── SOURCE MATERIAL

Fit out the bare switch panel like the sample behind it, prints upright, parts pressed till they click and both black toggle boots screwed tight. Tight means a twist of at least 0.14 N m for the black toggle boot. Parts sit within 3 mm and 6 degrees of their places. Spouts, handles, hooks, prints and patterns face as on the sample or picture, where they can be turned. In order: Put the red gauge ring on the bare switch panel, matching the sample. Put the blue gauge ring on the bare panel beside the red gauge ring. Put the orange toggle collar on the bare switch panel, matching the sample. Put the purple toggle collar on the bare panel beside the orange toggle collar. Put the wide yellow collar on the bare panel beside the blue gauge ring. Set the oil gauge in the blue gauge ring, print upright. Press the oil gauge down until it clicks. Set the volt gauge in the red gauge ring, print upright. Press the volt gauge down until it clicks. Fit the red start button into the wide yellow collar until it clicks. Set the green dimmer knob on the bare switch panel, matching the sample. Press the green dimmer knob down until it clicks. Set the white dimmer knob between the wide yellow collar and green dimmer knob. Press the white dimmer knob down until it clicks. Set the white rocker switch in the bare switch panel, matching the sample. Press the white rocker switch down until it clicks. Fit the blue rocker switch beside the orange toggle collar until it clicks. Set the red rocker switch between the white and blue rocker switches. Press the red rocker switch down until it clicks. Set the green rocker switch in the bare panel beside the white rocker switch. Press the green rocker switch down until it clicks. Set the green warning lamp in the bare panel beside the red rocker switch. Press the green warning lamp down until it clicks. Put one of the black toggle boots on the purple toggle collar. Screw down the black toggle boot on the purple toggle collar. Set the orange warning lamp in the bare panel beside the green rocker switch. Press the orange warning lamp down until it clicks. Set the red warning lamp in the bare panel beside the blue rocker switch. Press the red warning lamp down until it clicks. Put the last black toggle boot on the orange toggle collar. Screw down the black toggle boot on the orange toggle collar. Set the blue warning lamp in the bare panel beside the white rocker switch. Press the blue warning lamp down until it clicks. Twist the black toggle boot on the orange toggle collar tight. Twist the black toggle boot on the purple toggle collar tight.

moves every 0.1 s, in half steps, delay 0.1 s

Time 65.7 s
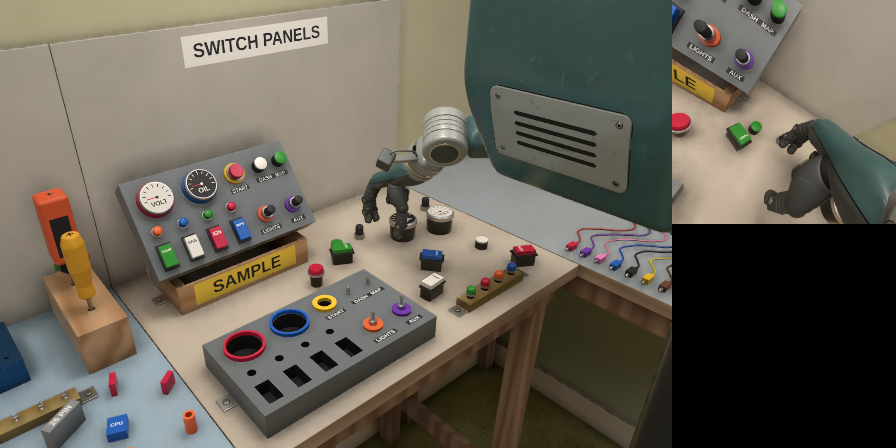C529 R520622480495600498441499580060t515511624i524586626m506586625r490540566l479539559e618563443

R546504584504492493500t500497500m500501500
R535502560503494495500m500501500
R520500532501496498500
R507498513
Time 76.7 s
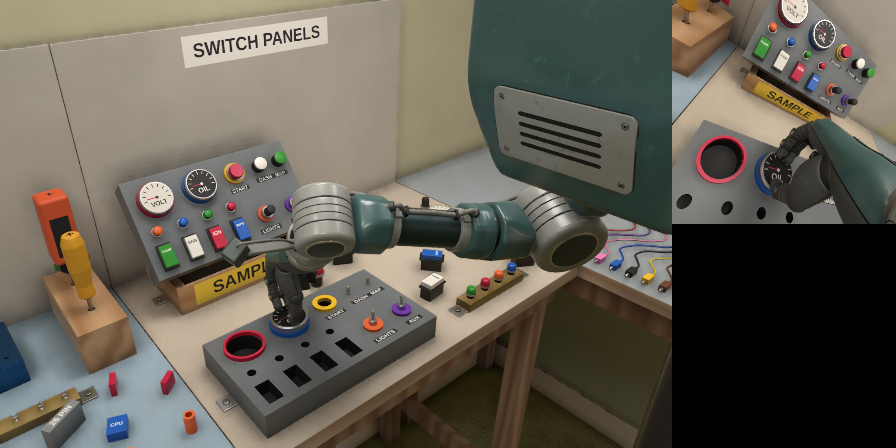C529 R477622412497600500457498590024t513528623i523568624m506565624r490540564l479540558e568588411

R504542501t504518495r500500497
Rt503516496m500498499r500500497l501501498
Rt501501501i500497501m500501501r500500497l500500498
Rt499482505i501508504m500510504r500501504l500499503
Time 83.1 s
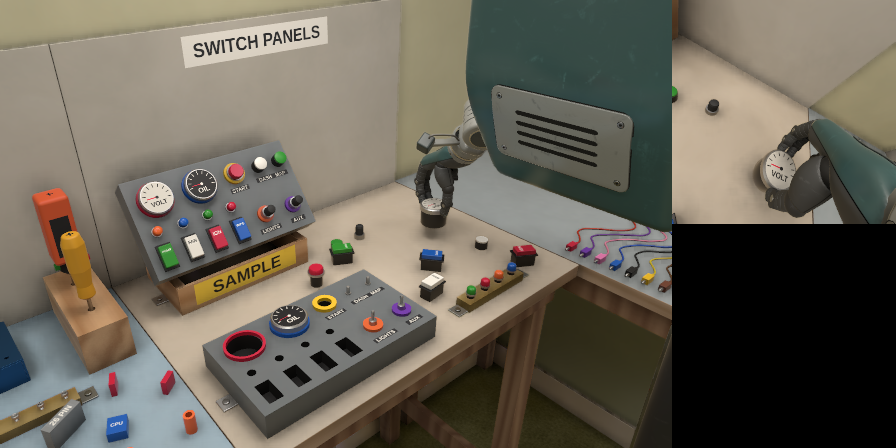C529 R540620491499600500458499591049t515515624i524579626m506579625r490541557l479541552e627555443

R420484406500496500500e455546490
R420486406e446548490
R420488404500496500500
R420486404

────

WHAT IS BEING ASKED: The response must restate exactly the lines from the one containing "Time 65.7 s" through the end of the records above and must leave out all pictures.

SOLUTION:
Time 65.7 s
C529 R520622480495600498441499580060t515511624i524586626m506586625r490540566l479539559e618563443

R546504584504492493500t500497500m500501500
R535502560503494495500m500501500
R520500532501496498500
R507498513
Time 76.7 s
C529 R477622412497600500457498590024t513528623i523568624m506565624r490540564l479540558e568588411

R504542501t504518495r500500497
Rt503516496m500498499r500500497l501501498
Rt501501501i500497501m500501501r500500497l500500498
Rt499482505i501508504m500510504r500501504l500499503
Time 83.1 s
C529 R540620491499600500458499591049t515515624i524579626m506579625r490541557l479541552e627555443

R420484406500496500500e455546490
R420486406e446548490
R420488404500496500500
R420486404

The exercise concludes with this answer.